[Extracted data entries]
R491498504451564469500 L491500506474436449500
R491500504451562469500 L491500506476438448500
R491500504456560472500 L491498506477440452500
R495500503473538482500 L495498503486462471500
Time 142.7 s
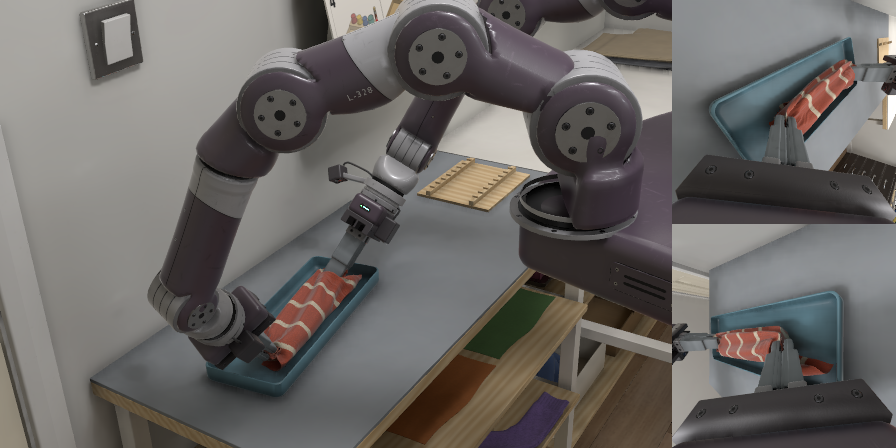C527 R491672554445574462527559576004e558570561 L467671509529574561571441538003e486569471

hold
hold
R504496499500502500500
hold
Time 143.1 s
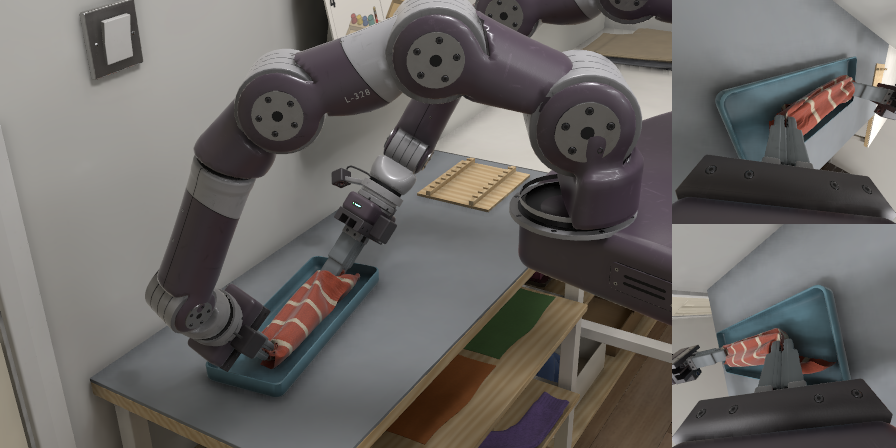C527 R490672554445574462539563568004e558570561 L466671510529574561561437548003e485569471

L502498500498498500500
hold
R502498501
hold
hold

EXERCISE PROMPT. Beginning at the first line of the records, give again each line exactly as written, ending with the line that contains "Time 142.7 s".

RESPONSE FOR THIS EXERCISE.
R491498504451564469500 L491500506474436449500
R491500504451562469500 L491500506476438448500
R491500504456560472500 L491498506477440452500
R495500503473538482500 L495498503486462471500
Time 142.7 s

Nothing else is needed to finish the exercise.